Time expenditure – among other criteria – has a decisive influence on the acceptance
and dissemination of segmentation software tools in oncology. In line with a recent
study [29], semi-automatic lymph node segmentation in our investigations allowed for true-to-detail
lymph node segmentation across all study sites at the first attempt in 43.4 % of lymph
nodes with a comparable time expenditure as compared to the manual approach (12.1 s
manually vs. 12.2 s semi-automatically). The evaluation time for all segmentations
at all study sites using the semi-automatic software tool was almost twice that of
manual evaluation (12.1 s manually vs. 23.0 s semi-automatically). The increased time
expenditure for the semi-automatic approach is highly consistent with the results
published by Fabel et al. (mean 37s; range 20 – 70 s [35]), but has to be put into perspective: Uni-dimensional and multi-dimensional measurements
are automatically displayed without the need for further manual interaction and are
automatically transferrable into oncologic reporting systems in an RIS/PACS environment.
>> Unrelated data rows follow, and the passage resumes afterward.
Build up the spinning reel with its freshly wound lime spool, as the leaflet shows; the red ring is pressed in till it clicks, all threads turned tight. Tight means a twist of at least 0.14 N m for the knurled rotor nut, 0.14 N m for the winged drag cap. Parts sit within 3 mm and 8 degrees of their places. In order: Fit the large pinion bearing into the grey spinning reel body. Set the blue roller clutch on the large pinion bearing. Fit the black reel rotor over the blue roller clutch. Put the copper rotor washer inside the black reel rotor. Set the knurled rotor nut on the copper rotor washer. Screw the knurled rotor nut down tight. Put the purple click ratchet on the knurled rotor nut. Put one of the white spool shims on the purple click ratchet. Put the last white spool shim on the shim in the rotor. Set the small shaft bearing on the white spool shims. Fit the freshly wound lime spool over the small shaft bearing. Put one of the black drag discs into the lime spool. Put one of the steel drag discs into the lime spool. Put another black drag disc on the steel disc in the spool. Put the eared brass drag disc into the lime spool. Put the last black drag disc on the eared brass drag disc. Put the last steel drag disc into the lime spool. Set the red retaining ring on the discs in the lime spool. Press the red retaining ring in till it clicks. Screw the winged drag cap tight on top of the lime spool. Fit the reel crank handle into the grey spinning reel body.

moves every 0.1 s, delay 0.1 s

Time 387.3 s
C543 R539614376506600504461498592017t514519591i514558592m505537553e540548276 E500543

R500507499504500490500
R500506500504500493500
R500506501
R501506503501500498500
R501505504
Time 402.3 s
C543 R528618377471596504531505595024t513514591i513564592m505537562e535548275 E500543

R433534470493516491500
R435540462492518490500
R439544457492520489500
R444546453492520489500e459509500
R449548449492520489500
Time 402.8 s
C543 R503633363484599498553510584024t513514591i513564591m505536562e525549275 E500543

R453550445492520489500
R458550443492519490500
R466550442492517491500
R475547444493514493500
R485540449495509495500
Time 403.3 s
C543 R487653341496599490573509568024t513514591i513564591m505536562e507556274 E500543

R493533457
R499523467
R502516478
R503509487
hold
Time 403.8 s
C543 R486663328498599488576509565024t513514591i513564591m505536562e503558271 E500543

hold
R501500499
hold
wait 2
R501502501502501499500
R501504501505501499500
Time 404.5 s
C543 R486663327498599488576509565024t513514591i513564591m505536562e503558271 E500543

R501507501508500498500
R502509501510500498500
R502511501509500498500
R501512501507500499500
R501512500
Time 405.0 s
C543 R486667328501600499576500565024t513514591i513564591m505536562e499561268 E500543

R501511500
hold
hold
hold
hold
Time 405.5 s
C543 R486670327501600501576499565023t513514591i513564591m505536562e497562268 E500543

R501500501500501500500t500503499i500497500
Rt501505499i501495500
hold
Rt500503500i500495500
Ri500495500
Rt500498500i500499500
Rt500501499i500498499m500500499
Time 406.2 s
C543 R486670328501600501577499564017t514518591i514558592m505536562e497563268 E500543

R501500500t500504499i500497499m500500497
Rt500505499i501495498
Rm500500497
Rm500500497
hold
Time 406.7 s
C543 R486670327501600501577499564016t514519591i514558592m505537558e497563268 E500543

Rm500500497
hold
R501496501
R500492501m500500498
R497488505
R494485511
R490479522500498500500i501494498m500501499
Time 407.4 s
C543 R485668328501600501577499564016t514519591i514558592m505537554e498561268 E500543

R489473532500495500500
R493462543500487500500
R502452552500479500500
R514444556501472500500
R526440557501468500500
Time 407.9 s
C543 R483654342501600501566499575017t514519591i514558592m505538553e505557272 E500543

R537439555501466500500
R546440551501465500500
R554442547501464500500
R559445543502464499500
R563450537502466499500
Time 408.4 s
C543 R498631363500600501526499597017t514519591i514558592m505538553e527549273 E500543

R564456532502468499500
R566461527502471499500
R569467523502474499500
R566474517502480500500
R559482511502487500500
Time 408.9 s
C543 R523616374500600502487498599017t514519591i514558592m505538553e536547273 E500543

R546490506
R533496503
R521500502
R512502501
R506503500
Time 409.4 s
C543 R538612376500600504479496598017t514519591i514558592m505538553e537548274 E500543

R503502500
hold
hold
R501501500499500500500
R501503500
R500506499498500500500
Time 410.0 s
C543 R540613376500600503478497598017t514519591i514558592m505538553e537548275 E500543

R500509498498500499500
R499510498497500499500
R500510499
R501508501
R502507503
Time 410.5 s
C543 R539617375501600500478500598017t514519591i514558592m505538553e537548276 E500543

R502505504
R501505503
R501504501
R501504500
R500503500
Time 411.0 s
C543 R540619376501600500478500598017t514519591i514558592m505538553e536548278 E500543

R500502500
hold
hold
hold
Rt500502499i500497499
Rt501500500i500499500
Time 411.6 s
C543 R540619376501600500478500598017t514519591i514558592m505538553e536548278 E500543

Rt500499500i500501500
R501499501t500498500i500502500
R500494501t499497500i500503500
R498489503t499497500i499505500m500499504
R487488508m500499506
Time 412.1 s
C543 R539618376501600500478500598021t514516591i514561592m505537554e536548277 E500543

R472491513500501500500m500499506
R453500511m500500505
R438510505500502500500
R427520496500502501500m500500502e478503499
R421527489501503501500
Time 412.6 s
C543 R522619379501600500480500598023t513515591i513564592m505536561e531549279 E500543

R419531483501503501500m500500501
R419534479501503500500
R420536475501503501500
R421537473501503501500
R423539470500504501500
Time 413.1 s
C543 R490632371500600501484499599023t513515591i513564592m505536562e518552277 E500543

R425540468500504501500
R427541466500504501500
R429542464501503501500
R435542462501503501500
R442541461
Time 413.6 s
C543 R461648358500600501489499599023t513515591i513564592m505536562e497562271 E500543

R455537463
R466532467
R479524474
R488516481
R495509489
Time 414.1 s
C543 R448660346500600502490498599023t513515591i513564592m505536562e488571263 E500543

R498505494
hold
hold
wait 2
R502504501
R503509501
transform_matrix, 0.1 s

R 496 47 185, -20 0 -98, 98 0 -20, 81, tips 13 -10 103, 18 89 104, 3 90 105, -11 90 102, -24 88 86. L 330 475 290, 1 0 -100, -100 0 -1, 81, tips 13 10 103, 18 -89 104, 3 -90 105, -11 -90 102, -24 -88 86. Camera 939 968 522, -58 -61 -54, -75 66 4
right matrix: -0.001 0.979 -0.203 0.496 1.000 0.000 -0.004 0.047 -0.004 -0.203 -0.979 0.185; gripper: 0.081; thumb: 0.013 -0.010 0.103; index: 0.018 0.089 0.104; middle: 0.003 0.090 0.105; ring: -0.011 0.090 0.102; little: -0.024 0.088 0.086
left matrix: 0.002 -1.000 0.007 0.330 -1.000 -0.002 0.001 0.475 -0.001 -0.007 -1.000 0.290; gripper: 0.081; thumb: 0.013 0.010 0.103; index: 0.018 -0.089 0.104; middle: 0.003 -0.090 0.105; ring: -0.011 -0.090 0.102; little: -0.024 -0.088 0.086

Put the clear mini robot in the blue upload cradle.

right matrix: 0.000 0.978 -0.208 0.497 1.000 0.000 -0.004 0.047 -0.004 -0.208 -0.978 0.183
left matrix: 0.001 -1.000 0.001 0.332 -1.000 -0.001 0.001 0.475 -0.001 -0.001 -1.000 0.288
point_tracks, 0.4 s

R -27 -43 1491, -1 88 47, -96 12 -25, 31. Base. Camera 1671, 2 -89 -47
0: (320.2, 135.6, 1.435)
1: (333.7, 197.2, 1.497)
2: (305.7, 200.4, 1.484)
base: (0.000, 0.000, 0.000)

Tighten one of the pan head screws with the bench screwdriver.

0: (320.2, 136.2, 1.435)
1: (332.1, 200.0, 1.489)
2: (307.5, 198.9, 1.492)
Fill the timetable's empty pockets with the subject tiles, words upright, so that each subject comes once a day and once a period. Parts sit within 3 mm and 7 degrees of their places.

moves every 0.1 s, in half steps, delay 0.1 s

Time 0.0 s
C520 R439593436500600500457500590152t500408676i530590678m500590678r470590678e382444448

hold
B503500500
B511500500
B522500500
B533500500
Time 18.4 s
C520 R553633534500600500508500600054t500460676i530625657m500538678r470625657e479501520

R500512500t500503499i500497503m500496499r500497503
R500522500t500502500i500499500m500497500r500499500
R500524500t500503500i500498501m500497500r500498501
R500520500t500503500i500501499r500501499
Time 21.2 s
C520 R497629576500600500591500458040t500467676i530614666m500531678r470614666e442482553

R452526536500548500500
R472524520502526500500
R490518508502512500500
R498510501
In the manual approach, the documentation and calculation of manual WHO – which was
not included in the time measurements of this study – have to be performed by the
attending radiologist and are likely to increase the total operation time as well
as cause transfer biases through manual interactions.
This study is limited to the extent that it does not allow comparison with an exact
reference standard, as is the case with a phantom study. We used the manually and
semi-automatically obtained metric parameter as an internal reference standard, which
is accepted in the literature for the analysis of segmentation results, e. g. in pulmonary
nodules and lymph nodes [13]
[16]. The transferability of these results from lymphoma patients to other malignant
diseases seems reasonable but must be supported by additional studies. Furthermore,
correlation analysis of therapy response evaluation based on semi-automatic lymph
node measurements and therapy outcome was not covered by this study and should be
included in a future analysis. This study also departs from previous studies by being
the first to provide data on multi-observer/multicenter variability and the influence
on therapy response classification.
In summary this multicenter study revealed semi-automatic segmentation to be robust
and time efficient, with acceptable time expenditure compared to conventional manual
lymph node assessment. With regard to therapy response classification, semi-automated
multidimensional parameters (“volumetry” and “bi-dimensional WHO”) significantly reduce
the number of wrongly classified lymphoma patients across all study sites by approximately
9.6 % (interval across all study sites: 7.9 – 13.5 %, p < 0.05) and permit a significantly
more accurate therapy response classification than uni-dimensional parameters. Semi-automatic
quantitative software tools may help to significantly reduce wrong classifications
that arise from manual assessment methods and differences between the examining institutions.
In conclusion, semi-automatic quantitative software tools should be implemented in
clinical studies and desirably in the clinical routine.